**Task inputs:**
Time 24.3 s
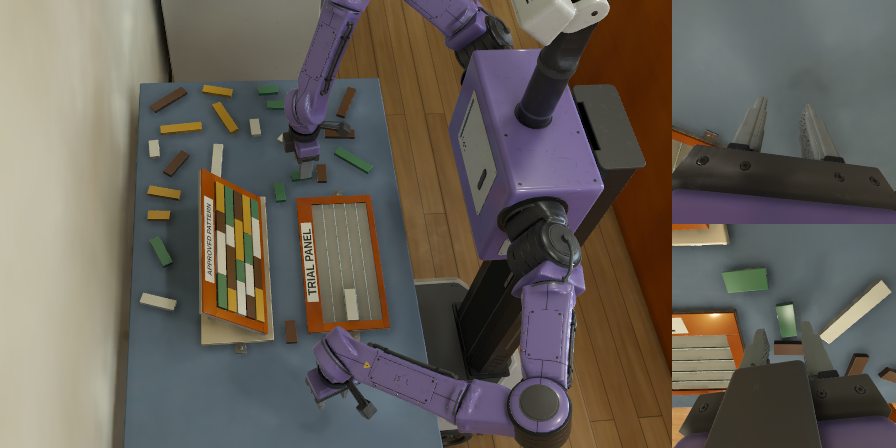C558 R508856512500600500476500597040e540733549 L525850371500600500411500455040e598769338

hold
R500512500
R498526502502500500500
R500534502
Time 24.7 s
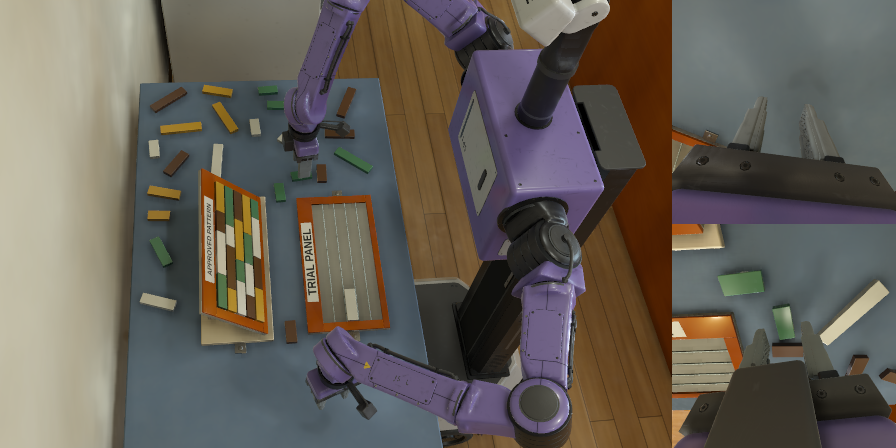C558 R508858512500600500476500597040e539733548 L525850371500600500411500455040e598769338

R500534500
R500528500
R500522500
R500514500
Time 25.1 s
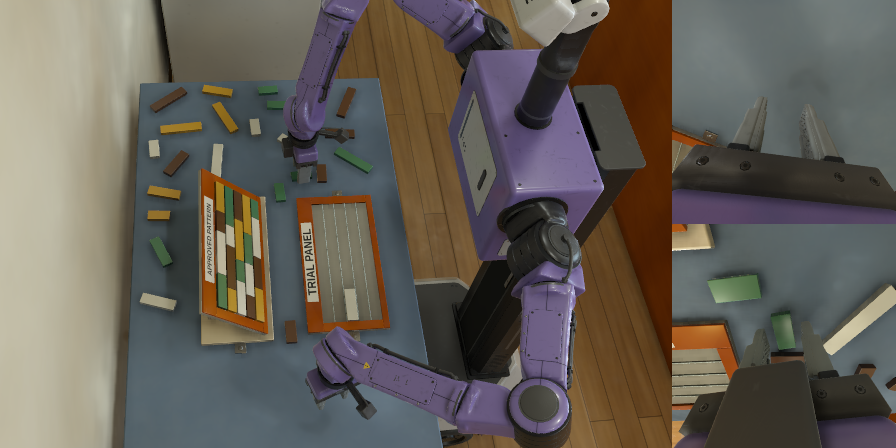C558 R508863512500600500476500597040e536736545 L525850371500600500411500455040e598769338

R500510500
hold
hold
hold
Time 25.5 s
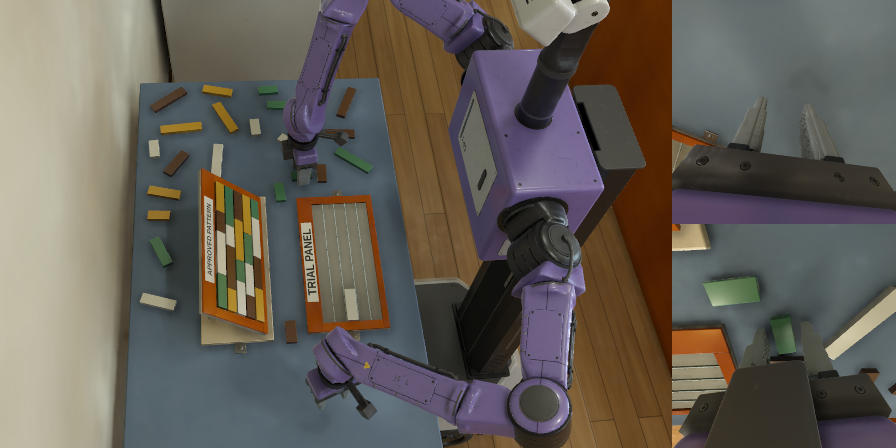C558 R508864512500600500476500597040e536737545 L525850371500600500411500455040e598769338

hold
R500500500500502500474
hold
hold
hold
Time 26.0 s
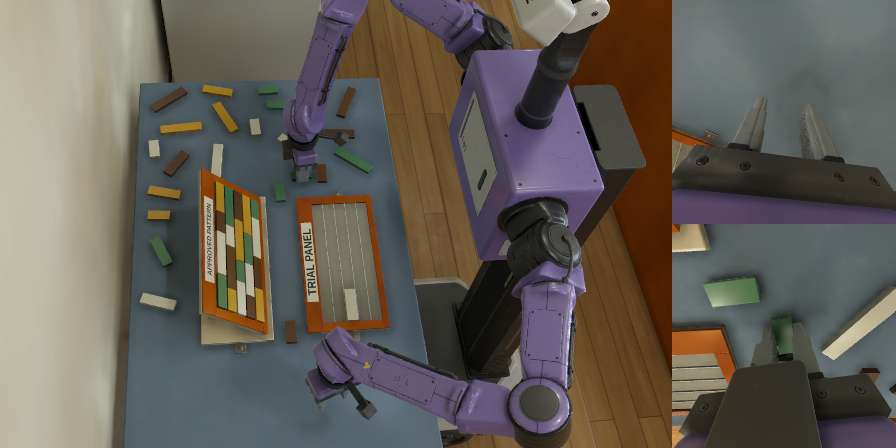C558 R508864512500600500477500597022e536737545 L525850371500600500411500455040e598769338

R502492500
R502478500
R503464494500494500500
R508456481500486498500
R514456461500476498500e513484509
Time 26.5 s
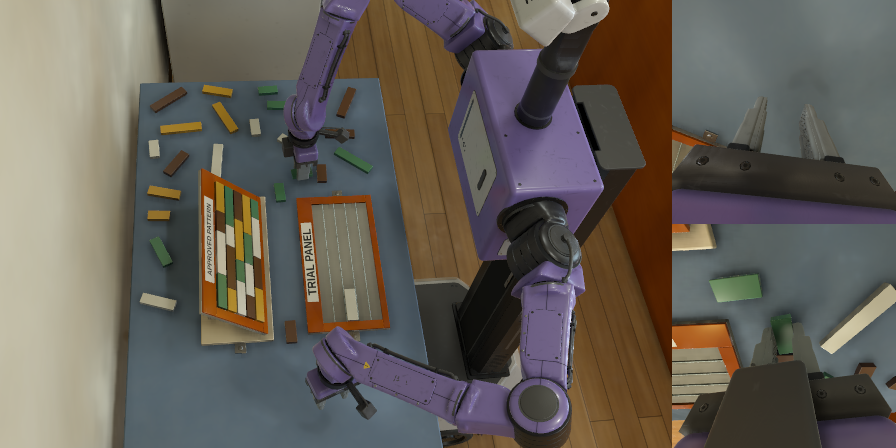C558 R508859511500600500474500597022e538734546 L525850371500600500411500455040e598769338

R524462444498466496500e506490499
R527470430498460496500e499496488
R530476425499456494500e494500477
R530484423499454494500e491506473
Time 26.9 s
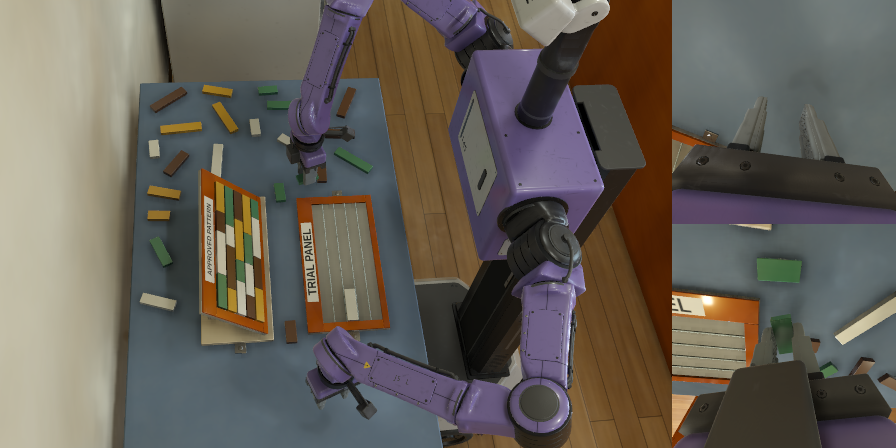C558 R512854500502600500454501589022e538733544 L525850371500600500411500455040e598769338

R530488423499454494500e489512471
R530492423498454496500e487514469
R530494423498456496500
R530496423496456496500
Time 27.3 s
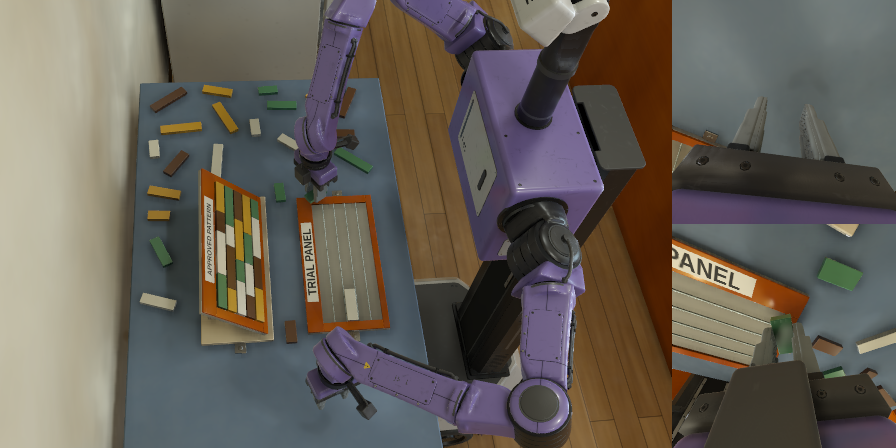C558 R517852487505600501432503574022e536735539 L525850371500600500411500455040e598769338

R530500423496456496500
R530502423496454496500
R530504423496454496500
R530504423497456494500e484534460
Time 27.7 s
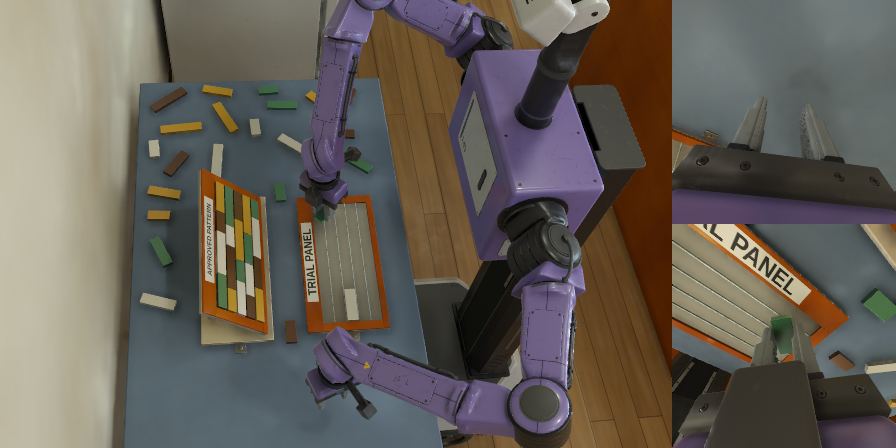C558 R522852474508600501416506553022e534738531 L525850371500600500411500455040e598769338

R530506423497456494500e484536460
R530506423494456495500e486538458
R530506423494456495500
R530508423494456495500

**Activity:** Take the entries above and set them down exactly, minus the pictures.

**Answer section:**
Time 24.3 s
C558 R508856512500600500476500597040e540733549 L525850371500600500411500455040e598769338

hold
R500512500
R498526502502500500500
R500534502
Time 24.7 s
C558 R508858512500600500476500597040e539733548 L525850371500600500411500455040e598769338

R500534500
R500528500
R500522500
R500514500
Time 25.1 s
C558 R508863512500600500476500597040e536736545 L525850371500600500411500455040e598769338

R500510500
hold
hold
hold
Time 25.5 s
C558 R508864512500600500476500597040e536737545 L525850371500600500411500455040e598769338

hold
R500500500500502500474
hold
hold
hold
Time 26.0 s
C558 R508864512500600500477500597022e536737545 L525850371500600500411500455040e598769338

R502492500
R502478500
R503464494500494500500
R508456481500486498500
R514456461500476498500e513484509
Time 26.5 s
C558 R508859511500600500474500597022e538734546 L525850371500600500411500455040e598769338

R524462444498466496500e506490499
R527470430498460496500e499496488
R530476425499456494500e494500477
R530484423499454494500e491506473
Time 26.9 s
C558 R512854500502600500454501589022e538733544 L525850371500600500411500455040e598769338

R530488423499454494500e489512471
R530492423498454496500e487514469
R530494423498456496500
R530496423496456496500
Time 27.3 s
C558 R517852487505600501432503574022e536735539 L525850371500600500411500455040e598769338

R530500423496456496500
R530502423496454496500
R530504423496454496500
R530504423497456494500e484534460
Time 27.7 s
C558 R522852474508600501416506553022e534738531 L525850371500600500411500455040e598769338

R530506423497456494500e484536460
R530506423494456495500e486538458
R530506423494456495500
R530508423494456495500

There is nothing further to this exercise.